Côté RATP, le climat social a aussi été invoqué, motivant au début de l’année la conclusion d’un accord syndical. Le transporteur a par ailleurs lancé une vaste campagne de recrutement afin de répondre aux pénuries et d’anticiper les besoins supplémentaires engendrés par la coupe du monde de rugby qui se tient à l’automne puis par les Jeux olympiques et paralympiques de l’été 2024. 6600 postes sont à pourvoir tous métiers confondus dont 2700 pour les seuls chauffeurs de bus.
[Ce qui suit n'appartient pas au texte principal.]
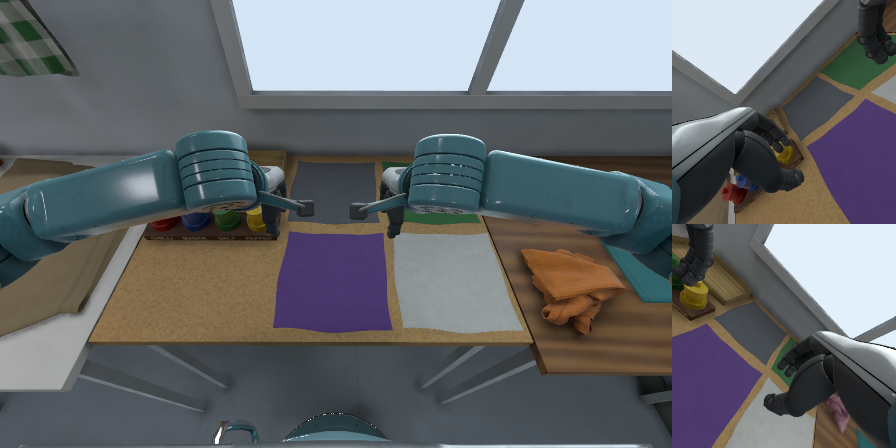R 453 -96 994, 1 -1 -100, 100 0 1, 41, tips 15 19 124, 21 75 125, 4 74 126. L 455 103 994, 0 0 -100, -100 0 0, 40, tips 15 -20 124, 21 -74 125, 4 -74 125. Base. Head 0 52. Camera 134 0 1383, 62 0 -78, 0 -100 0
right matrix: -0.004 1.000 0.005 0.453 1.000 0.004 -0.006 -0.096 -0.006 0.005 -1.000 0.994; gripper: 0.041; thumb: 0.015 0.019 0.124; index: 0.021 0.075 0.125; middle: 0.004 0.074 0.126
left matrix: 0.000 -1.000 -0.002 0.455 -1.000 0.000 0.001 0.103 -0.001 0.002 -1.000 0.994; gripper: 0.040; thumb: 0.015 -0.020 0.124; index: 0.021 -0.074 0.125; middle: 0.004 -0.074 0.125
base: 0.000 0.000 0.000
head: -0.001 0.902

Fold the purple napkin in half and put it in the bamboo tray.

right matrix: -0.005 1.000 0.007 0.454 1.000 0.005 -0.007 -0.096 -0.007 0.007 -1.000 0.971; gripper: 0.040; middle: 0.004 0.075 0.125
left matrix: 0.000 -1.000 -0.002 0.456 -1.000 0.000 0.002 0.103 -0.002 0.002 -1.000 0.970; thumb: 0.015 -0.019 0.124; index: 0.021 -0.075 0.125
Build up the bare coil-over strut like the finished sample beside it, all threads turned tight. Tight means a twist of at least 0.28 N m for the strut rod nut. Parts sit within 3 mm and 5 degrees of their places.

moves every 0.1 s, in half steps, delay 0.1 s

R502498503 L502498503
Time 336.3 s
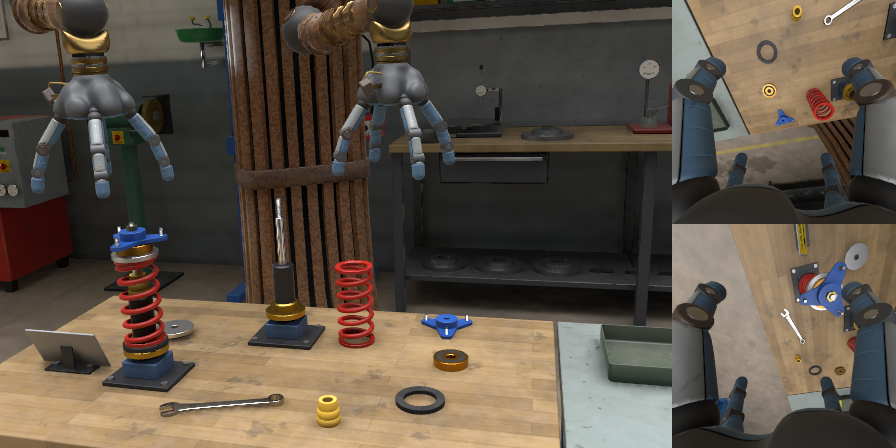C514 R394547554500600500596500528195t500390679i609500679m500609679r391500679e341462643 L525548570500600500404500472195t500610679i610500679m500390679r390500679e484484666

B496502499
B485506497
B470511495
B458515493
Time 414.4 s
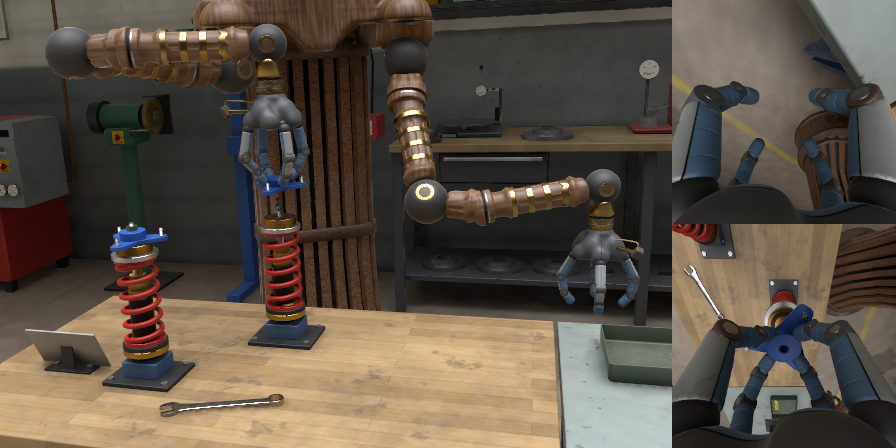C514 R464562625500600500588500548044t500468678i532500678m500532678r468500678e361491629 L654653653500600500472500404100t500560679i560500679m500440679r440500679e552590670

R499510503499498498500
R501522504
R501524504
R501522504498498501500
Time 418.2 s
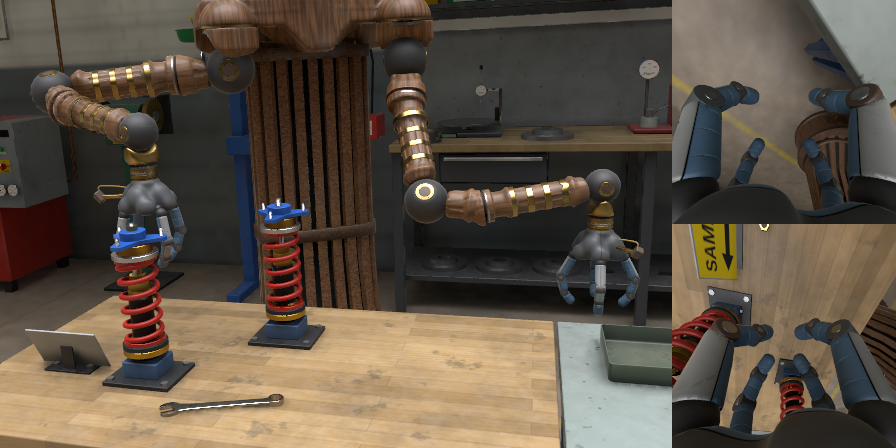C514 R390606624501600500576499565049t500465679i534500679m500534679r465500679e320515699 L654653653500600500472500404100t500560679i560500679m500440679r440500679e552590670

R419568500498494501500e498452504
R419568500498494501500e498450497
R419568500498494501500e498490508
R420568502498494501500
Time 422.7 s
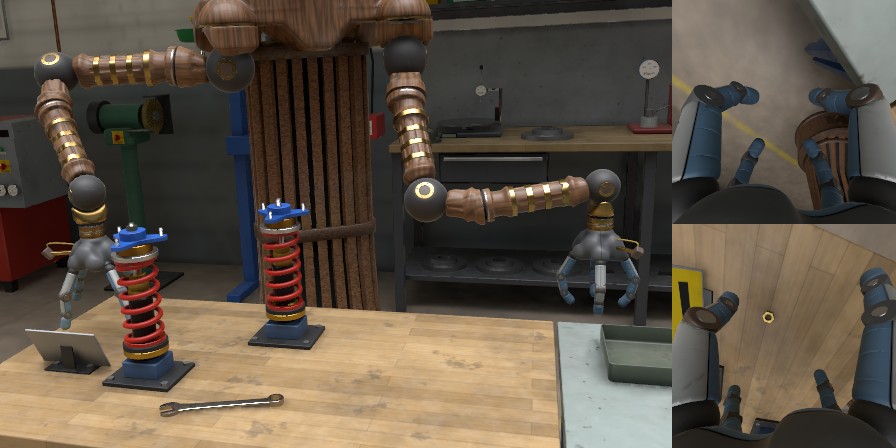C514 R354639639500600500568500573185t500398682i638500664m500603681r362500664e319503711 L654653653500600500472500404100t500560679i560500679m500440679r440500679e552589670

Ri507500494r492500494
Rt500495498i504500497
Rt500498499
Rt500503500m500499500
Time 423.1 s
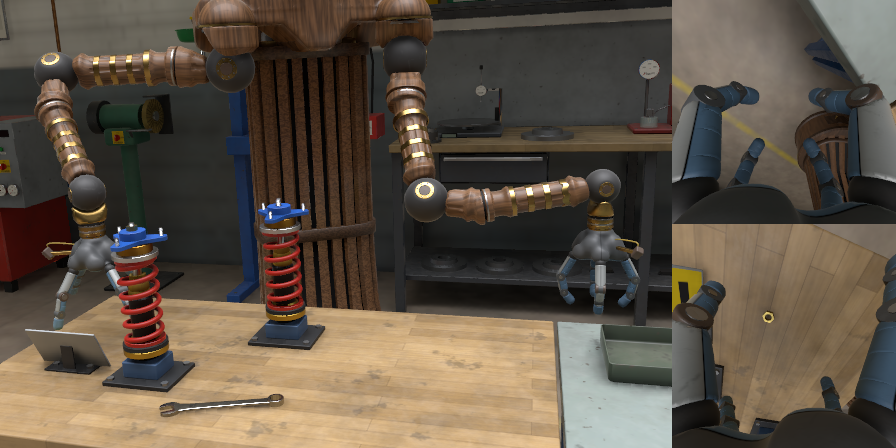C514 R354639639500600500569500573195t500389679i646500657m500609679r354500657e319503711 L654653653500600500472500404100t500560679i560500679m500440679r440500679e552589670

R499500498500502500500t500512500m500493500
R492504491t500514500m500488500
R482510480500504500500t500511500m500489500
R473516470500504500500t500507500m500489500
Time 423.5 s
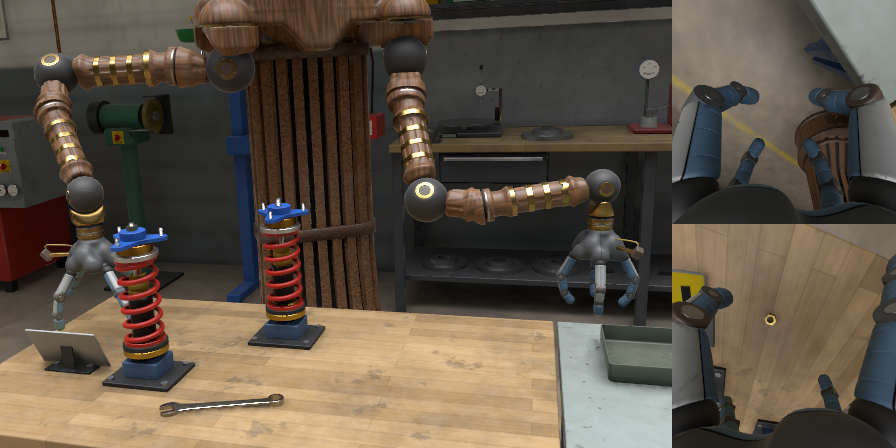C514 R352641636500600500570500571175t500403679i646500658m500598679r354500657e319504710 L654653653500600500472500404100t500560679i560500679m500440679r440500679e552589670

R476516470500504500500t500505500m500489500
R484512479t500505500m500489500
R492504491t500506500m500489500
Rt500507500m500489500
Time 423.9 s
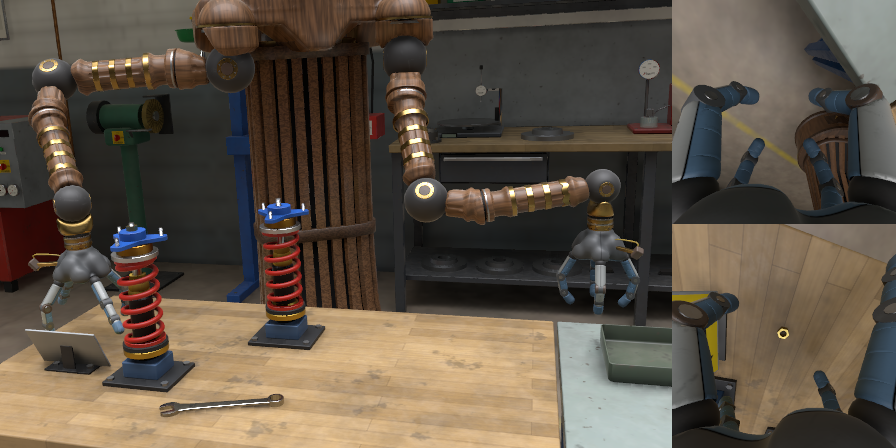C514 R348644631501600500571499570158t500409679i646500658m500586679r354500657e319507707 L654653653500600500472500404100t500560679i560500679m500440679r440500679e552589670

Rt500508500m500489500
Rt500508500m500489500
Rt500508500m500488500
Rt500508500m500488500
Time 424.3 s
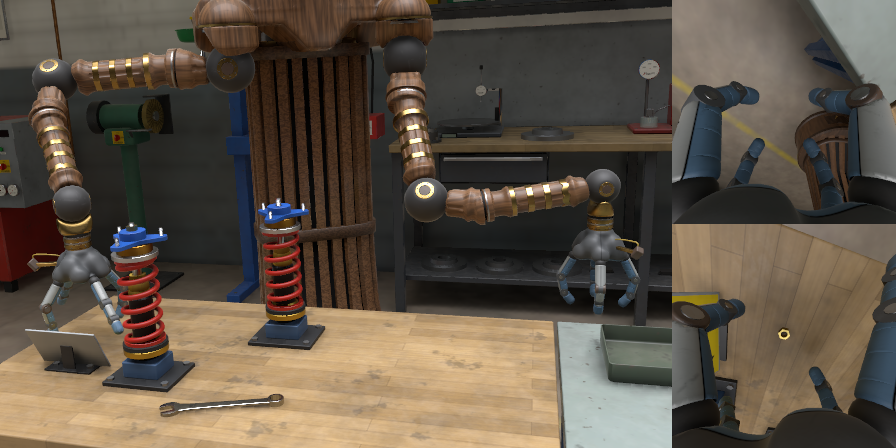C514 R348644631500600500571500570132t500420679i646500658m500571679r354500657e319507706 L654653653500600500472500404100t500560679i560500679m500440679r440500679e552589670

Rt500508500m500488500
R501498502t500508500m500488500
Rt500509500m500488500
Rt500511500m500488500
En province, des pénuries de personnel sévissent tout autant. La rentrée scolaire de septembre avait, pour mémoire, suscité de nombreuses craintes quant à un manque de conducteurs pour les cars scolaires. Une des raisons avancées alors pour expliquer le manque de personnel était la faible attractivité des conditions d’emploi, l’intervalle de temps entre les tournées du matin et du soir s’avérant trop étroit pour d’autres activités, pourtant nécessaires pour compléter ses revenus.
Au-delà des problématiques de l’attractivité de certains postes, peut-être s’y prend-on également mal pour recruter. C’est en tout cas ce que suggèrent nos recherches.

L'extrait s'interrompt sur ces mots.